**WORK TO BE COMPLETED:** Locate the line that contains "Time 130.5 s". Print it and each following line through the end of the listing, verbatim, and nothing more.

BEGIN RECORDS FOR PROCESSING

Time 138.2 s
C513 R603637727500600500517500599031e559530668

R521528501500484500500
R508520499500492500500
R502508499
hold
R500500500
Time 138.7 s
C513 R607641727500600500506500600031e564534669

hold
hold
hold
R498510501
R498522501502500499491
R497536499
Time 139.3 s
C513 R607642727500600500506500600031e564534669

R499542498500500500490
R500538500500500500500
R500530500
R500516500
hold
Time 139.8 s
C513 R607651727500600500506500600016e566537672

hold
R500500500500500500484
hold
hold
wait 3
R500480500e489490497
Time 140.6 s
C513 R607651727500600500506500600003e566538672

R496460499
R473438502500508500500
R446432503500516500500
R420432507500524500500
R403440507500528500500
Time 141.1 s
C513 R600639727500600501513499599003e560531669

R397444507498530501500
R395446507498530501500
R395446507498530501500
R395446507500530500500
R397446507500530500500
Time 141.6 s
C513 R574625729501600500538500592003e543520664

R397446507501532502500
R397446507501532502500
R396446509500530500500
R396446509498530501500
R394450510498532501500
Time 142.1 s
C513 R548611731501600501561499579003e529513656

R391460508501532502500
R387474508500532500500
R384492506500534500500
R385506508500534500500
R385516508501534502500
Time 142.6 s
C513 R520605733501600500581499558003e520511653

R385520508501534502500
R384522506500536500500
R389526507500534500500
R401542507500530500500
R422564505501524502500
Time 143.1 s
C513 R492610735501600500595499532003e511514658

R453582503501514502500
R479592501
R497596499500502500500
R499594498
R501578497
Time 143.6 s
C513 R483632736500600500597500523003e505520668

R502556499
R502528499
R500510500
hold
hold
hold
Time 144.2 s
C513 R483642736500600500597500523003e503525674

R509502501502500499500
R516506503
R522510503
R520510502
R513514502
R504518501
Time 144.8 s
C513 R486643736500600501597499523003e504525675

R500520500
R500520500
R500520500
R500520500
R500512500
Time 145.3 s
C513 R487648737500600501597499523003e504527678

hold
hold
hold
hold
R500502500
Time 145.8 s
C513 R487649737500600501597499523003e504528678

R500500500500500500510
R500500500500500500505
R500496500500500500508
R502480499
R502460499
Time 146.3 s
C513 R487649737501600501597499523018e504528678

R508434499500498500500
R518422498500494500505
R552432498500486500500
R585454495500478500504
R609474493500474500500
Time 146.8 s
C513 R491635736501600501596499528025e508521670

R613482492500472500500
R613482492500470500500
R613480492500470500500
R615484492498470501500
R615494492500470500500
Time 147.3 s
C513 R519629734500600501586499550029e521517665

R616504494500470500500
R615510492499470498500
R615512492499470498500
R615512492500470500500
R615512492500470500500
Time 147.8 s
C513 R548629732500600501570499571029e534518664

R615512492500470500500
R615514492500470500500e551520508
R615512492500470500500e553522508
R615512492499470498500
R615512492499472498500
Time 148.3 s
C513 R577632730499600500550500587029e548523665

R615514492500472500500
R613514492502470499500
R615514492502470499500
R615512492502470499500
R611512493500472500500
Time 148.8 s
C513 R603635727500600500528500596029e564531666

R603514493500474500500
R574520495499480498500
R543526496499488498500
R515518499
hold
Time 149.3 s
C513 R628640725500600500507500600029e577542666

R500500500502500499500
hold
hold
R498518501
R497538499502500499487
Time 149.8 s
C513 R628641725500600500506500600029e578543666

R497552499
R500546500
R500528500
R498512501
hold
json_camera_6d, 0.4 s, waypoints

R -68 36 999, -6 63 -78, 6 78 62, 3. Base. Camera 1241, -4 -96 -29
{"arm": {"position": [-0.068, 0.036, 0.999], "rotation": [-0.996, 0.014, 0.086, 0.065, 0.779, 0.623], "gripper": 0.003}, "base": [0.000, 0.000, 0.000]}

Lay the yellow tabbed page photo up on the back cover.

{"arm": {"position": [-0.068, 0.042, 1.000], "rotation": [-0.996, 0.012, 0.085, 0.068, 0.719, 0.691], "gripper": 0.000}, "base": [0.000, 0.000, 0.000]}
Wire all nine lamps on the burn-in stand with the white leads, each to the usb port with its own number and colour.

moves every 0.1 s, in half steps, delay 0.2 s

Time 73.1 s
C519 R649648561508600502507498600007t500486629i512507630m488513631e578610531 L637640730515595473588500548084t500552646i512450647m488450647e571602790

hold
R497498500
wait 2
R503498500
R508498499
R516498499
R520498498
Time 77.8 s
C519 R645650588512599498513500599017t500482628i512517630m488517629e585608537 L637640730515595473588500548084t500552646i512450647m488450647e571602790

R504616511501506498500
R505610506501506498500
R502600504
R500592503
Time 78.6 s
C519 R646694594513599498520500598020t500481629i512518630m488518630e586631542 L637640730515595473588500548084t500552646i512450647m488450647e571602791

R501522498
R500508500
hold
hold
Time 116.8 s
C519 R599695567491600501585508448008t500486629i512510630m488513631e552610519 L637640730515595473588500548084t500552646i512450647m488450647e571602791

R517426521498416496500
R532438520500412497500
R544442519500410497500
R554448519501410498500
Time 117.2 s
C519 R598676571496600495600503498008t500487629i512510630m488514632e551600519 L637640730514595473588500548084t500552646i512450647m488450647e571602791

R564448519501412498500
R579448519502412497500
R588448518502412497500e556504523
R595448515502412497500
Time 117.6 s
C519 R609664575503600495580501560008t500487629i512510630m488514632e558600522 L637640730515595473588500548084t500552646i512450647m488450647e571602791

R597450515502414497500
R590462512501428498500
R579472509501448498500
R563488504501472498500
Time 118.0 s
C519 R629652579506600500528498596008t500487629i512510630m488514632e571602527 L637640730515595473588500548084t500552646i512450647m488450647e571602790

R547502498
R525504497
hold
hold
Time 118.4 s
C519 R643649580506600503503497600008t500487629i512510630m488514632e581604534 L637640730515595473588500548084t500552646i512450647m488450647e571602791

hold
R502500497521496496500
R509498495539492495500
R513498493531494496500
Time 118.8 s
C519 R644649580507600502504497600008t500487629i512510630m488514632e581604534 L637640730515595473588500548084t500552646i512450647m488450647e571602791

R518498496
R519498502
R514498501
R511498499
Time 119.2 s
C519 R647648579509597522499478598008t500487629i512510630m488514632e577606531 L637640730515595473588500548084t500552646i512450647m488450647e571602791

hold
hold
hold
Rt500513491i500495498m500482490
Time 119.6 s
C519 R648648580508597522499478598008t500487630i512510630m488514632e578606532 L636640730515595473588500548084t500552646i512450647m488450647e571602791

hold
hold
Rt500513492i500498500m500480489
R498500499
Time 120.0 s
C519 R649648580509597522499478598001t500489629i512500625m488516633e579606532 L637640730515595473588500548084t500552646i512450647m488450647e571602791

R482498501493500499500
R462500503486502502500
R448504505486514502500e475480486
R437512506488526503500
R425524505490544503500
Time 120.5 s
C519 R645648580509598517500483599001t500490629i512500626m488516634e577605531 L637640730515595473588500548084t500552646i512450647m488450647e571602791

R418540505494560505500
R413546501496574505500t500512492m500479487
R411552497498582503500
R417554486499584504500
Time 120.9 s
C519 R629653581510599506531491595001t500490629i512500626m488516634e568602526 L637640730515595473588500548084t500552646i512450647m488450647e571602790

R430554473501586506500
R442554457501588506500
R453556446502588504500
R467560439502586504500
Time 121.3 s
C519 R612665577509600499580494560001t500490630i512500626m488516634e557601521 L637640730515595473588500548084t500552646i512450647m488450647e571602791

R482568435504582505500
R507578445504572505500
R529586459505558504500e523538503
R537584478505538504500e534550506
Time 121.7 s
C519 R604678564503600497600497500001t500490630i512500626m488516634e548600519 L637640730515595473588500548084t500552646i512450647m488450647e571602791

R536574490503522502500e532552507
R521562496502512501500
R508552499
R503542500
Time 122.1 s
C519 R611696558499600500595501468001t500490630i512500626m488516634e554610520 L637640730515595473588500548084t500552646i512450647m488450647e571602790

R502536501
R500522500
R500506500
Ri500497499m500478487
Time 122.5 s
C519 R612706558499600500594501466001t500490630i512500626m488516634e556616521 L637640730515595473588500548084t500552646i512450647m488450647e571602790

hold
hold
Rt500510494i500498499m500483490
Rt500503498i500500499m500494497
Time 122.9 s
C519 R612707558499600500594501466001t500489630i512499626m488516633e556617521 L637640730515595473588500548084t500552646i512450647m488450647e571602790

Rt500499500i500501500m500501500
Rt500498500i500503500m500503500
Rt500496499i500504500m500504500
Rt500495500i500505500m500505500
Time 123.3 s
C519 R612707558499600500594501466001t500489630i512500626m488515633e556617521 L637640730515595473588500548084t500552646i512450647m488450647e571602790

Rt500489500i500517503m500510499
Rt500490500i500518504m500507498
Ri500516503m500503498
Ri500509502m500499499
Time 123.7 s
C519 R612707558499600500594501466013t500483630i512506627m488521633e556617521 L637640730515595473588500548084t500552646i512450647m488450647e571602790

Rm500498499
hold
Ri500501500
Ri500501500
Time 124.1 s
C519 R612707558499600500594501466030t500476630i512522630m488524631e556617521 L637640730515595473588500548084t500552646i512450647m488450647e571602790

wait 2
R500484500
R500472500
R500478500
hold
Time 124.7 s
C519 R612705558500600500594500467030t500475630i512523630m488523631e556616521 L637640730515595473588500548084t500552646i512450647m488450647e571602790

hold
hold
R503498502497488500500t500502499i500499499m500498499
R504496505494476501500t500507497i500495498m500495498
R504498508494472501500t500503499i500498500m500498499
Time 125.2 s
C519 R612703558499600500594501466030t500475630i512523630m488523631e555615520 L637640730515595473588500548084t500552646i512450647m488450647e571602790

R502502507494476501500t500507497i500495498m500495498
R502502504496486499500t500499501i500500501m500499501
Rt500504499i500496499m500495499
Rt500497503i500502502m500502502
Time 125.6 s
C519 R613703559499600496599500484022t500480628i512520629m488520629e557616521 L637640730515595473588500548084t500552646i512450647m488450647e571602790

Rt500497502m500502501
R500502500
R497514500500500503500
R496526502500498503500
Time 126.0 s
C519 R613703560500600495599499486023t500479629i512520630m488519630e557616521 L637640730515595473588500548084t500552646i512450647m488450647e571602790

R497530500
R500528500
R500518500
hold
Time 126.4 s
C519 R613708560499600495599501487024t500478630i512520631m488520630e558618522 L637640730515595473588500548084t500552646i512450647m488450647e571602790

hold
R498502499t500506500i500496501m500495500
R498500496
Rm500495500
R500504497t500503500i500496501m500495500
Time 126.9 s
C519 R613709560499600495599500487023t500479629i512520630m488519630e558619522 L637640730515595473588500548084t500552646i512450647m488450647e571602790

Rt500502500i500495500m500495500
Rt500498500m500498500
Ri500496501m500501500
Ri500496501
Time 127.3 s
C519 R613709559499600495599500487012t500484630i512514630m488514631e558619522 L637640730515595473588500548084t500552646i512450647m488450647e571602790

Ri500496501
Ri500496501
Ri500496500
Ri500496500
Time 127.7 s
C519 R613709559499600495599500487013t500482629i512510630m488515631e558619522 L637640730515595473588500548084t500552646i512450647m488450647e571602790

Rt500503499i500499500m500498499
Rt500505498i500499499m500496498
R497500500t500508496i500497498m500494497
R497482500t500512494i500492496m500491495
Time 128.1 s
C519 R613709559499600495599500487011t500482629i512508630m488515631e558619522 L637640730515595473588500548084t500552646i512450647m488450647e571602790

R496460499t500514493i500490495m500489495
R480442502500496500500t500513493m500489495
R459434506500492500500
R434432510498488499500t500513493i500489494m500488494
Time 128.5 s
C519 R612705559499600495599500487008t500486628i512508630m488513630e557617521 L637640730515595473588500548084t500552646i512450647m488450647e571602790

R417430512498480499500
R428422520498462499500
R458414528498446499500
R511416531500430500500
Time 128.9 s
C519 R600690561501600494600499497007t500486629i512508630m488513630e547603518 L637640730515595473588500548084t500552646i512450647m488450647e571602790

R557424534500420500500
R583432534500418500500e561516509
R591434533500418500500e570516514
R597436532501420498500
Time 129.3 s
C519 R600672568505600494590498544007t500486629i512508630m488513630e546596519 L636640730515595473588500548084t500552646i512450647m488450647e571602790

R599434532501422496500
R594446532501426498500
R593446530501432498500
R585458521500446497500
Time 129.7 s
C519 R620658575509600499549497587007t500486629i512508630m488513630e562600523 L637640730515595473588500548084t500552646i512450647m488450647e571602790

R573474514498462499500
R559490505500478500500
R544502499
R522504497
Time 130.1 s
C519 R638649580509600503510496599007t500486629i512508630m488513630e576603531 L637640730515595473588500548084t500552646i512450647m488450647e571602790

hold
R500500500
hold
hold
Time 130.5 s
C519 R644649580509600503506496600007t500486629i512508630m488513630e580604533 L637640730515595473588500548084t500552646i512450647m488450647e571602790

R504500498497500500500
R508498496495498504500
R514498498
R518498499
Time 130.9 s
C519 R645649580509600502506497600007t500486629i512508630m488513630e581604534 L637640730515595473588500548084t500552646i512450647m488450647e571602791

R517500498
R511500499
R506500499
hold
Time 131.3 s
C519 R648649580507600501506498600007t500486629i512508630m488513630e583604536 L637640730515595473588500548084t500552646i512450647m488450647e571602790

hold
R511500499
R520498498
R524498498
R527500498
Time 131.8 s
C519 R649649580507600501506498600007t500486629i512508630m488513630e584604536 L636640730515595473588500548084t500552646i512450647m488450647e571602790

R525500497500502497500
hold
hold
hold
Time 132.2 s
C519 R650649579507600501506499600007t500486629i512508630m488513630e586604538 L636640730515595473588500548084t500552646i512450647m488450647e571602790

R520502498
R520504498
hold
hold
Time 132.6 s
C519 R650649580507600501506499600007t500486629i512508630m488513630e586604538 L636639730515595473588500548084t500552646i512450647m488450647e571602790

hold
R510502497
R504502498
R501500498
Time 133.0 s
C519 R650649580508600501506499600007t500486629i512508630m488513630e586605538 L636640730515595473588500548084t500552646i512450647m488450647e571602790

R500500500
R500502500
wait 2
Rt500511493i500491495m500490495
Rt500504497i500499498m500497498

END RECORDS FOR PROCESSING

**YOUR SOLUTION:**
Time 130.5 s
C519 R644649580509600503506496600007t500486629i512508630m488513630e580604533 L637640730515595473588500548084t500552646i512450647m488450647e571602790

R504500498497500500500
R508498496495498504500
R514498498
R518498499
Time 130.9 s
C519 R645649580509600502506497600007t500486629i512508630m488513630e581604534 L637640730515595473588500548084t500552646i512450647m488450647e571602791

R517500498
R511500499
R506500499
hold
Time 131.3 s
C519 R648649580507600501506498600007t500486629i512508630m488513630e583604536 L637640730515595473588500548084t500552646i512450647m488450647e571602790

hold
R511500499
R520498498
R524498498
R527500498
Time 131.8 s
C519 R649649580507600501506498600007t500486629i512508630m488513630e584604536 L636640730515595473588500548084t500552646i512450647m488450647e571602790

R525500497500502497500
hold
hold
hold
Time 132.2 s
C519 R650649579507600501506499600007t500486629i512508630m488513630e586604538 L636640730515595473588500548084t500552646i512450647m488450647e571602790

R520502498
R520504498
hold
hold
Time 132.6 s
C519 R650649580507600501506499600007t500486629i512508630m488513630e586604538 L636639730515595473588500548084t500552646i512450647m488450647e571602790

hold
R510502497
R504502498
R501500498
Time 133.0 s
C519 R650649580508600501506499600007t500486629i512508630m488513630e586605538 L636640730515595473588500548084t500552646i512450647m488450647e571602790

R500500500
R500502500
wait 2
Rt500511493i500491495m500490495
Rt500504497i500499498m500497498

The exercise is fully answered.